第8章 【Bハロ】ホワイト・バーチ【愛染健十】


私が彼に背を向けて歩き出すと、若長が角で彼を乱暴に背中に乗せて歩き出した。彼は繕っていたようだが、自分で身動きとることも難しい程の重症だった。

「ぃでっ。なんだ、こいつ。」
「彼はこの森を縄張りとする鹿たちの若長です。」
「あんた、魔女って言ったな。こんな動物たちも従えてるのか…」
「従えてるのではなく、隣人なのです。一緒の森に住んでいるのですから、助け合いです。」
「ふーん……」

聞いたくせに興味のなさそうな返事をした彼は、名をケントという、吸血鬼だそうだ。
私の家まで運んでくれた若長に感謝をして、保存食として干してあったイチジクの実を少し包みに入れて渡した。彼の群れには身重の雌もいるから、貴重な栄養になるだろう。
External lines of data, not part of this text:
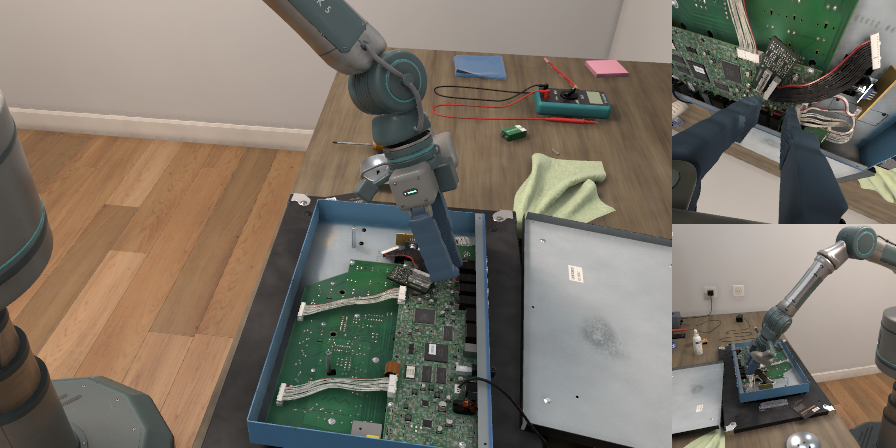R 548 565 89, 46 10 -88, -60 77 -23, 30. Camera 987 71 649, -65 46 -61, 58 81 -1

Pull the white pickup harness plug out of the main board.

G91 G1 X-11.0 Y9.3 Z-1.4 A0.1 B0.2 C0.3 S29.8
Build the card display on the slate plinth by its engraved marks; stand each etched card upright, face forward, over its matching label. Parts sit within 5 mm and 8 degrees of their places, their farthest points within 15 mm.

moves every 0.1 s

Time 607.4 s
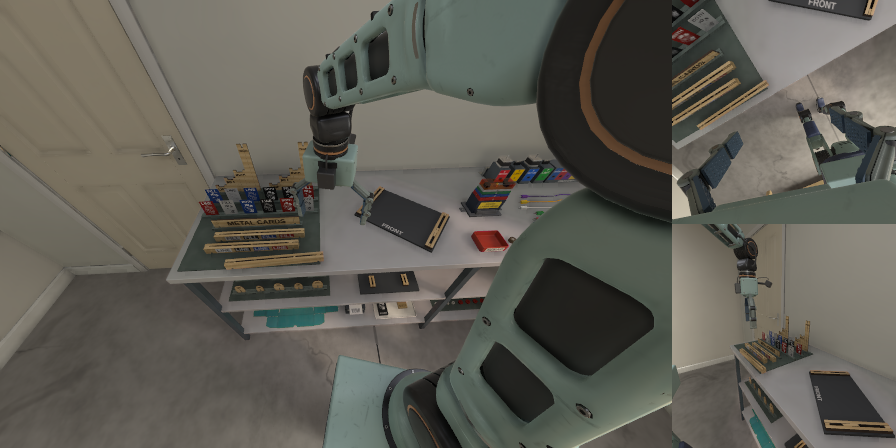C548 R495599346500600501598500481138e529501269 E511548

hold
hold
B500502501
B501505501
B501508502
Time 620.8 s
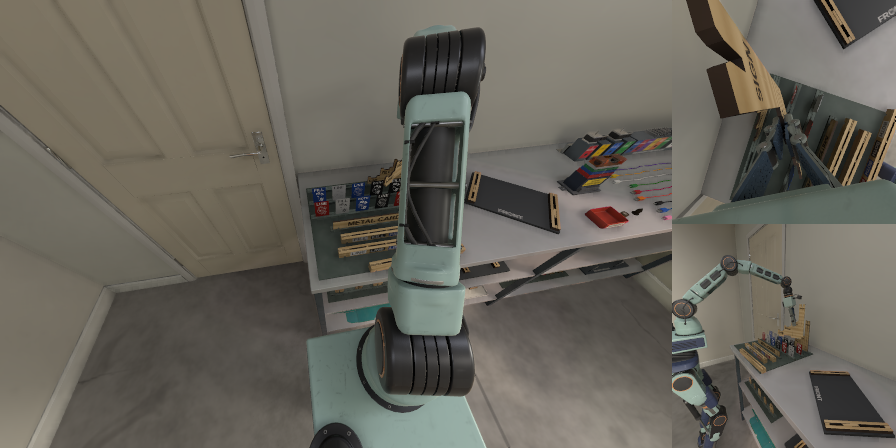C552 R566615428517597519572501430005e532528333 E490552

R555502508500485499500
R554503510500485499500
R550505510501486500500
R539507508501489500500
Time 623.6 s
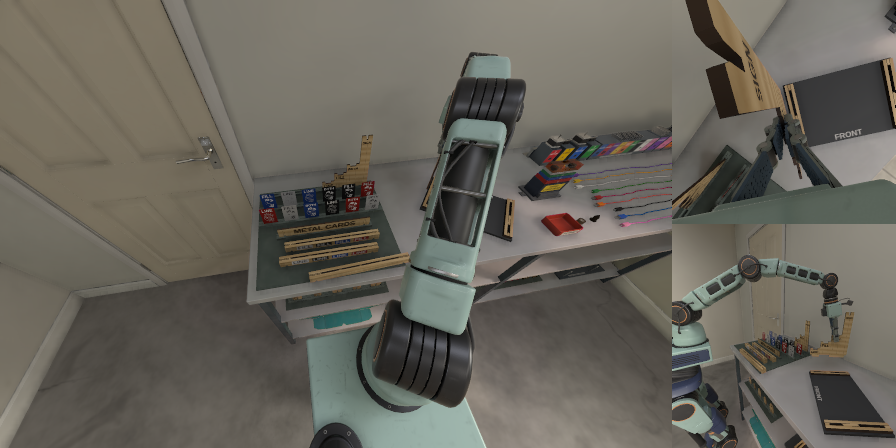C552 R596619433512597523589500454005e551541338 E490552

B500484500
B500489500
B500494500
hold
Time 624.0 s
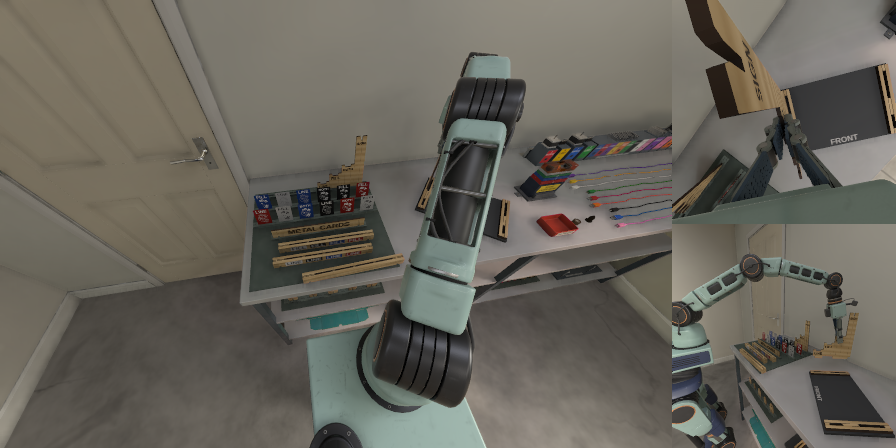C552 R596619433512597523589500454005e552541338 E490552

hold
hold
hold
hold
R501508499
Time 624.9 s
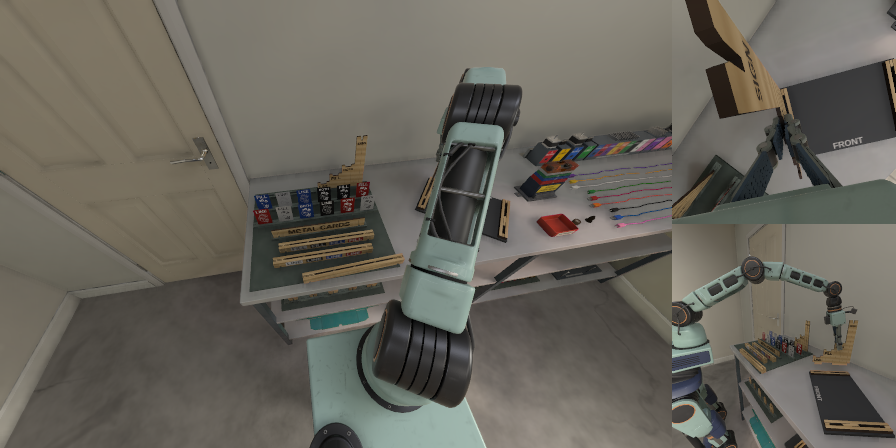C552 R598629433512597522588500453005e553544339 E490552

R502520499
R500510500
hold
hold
「さ、服を脱いで。軽く清めたら、薬を塗りましょうね。」
「……」

何も言わずに言いなりになる彼の身体を治療する。吸血鬼なら、もっとはやく血が止まっても良いはずなのに、一向に止まる気配がない。わかっていた事だが、彼は食事にありつけず、空腹で回復が遅れているようだった。
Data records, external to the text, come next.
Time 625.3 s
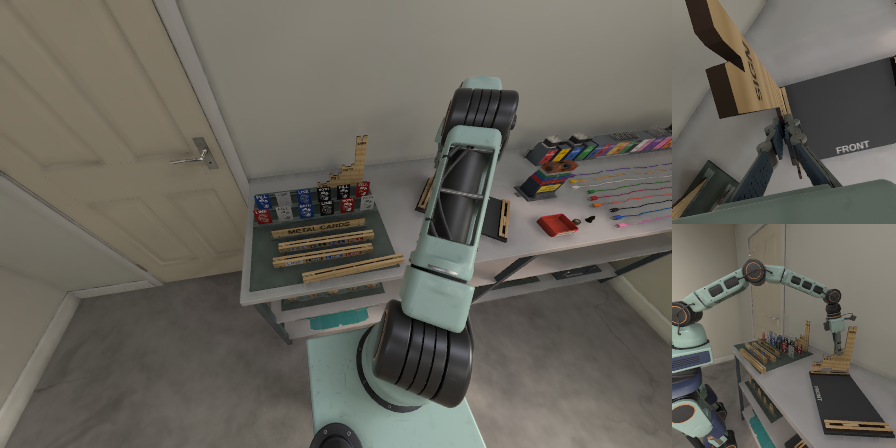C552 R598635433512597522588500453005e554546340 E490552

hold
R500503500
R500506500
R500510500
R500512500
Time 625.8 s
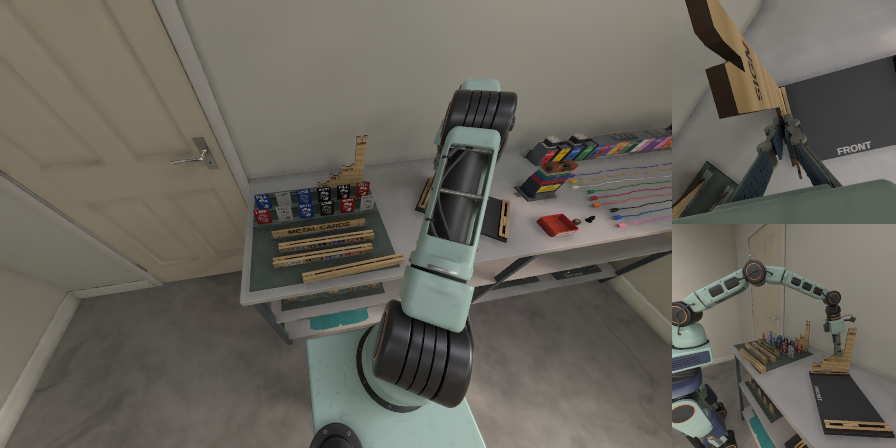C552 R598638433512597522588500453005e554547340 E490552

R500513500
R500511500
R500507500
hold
「このままじゃ、貴方の命が消えてしまうわ。ケント。特別に、私の血を分けてあげるわ。」
「はぁ?魔女の血なんて、気味が悪くて飲めるか。健康に悪そうだ。」
「死にたいなら別よ。死にたくないなら、いらっしゃい。」

わたしはそう言って、自分の首に懐に隠していた果物ナイフで軽く切れ込みを入れた。
ピリッと走る痛覚、どろと血が流れ出る感覚。何度も死のうとした時に慣れてしまって、もうなんとも思わない。でも、この行為が人を驚かすのを忘れていた。吸血鬼は目を丸くして硬直していた。でもそれは一瞬だった。光を失っていた曇ったサファイアの瞳は、怪しく煌めき出し、わたしの首元目掛けて牙を向いて飛びかかってきた。

「あぁっ!」

激しい痛みはやがて命の危険を感じて発せられる脳内物質により快感へと変わった。永遠に続くような心地よい快楽に浸っていると間もなく頭の隅がぼうと白くなり始めてわたしは意識を失った。ずっとわたしが憧れ求めていた死というものに、とてつもなく似ている気がした。